Take, for example, the book deal recently handed on a silver platter to lingerie model turned disgraced Miss California turned babbling, indignant mouthpiece for “opposite marriage,” Carrie Prejean. Jesus’ personal semi-nude warrior just signed a contract with “ultraconservative” publishing house Regnery to write the forthcoming Still Standing—because after enduring the constant scrutiny she herself invited by haughtily broadcasting her every waking move to the press, not to mention deliberately casting herself as an eager participant in one of the most controversial debates of the 21st century—despite the fact that she had nothing whatsoever to add to the argument—and after subsequently taking much-deserved flack for trying to be a voice of moral authority even though her only background is as a 22-year-old ex-lingerie model, she is still standing, y’all! Yes, these times have been awfully trying, but somehow she’s managed to survive with only her beauty queen marketability, quick-cash endorsement deals, endless speaking engagements, and the backing of the nation’s predominant religion to steady her. It’s a miracle.

But don’t worry; despite what you think you know about Carrie Prejean, Still Standing will not be some potboiling, quickie cash-in:

"It's not a book about gay marriage," Regnery president and publisher Marji Ross [said]. "It's not a book about traditional marriage…She wanted to write a book about freedom of speech and the double standard that seems to exist when someone speaks their mind and doesn't happen to be politically correct or consistent with what a crazy Hollywood celebrity thinks is the right answer."
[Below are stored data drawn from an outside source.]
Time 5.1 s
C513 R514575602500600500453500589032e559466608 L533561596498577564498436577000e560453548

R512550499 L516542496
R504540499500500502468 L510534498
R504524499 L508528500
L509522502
Finally, someone with the gumption to stand up and defend the right to free speech for the side they agree with, and point out that awful “double standard” that always results in those enemies of free speech doing awful, vindictive things like disagreeing with you—or worse, questioning your credentials to be such a visible part of a debate which you have no stake in or relevant aptitude for. Taste the poison pen of Prejean, ye doubting swine! And how brave, too, to come out against our nation’s all-too-common practice of using “crazy Hollywood celebrities” as the bellwethers of public opinion, the evidence of which you can see all around you—from people driving Ed Begley Jr. signature electric cars to the ruins of the pharmaceutical industry, which collapsed as soon as Tom Cruise pointed out that prescription pills are just food pellets for the dead space aliens that live inside your body. Yes, we certainly can’t wait to read this modern-day Common Sense as soon as it begins burning a hole through this itchy wool over our eyes!

But our obvious excitement about finally hearing Prejean’s side of the story aside, perhaps this is why no one cares about poor, nutty Mischa Barton right now. It’s because we’ve already moved on to a whole new breed of attention whore, one that’s no longer famous for doing nothing, but who’s famous for doing nothing and then indignantly pretending like you’re the asshole for even caring. To use an old but still sadly relevant example, look at the unquenchable tire fire that is Sarah Palin, who managed to turn becoming a national joke into a PR triumph, to the point where CNN is declaring today that her rightfully lampooned resignation somehow means “she’s only at the beginning of her career as a celebrity.” And indeed that’s because, like Prejean, Palin is the new, improved kind of attention whore—the one who does her business, picks up her money from the dresser, and then calls you a sick fuck on her way back out to hustle up some more. Perhaps Mischa Barton needs to follow Palin and Prejean’s example, and call a press conference in which she comes right out and blames all of her current personal troubles on the media; self-absorbed, nipple-tweaking masochists that we are, we’d probably be all too happy to show her how much we care.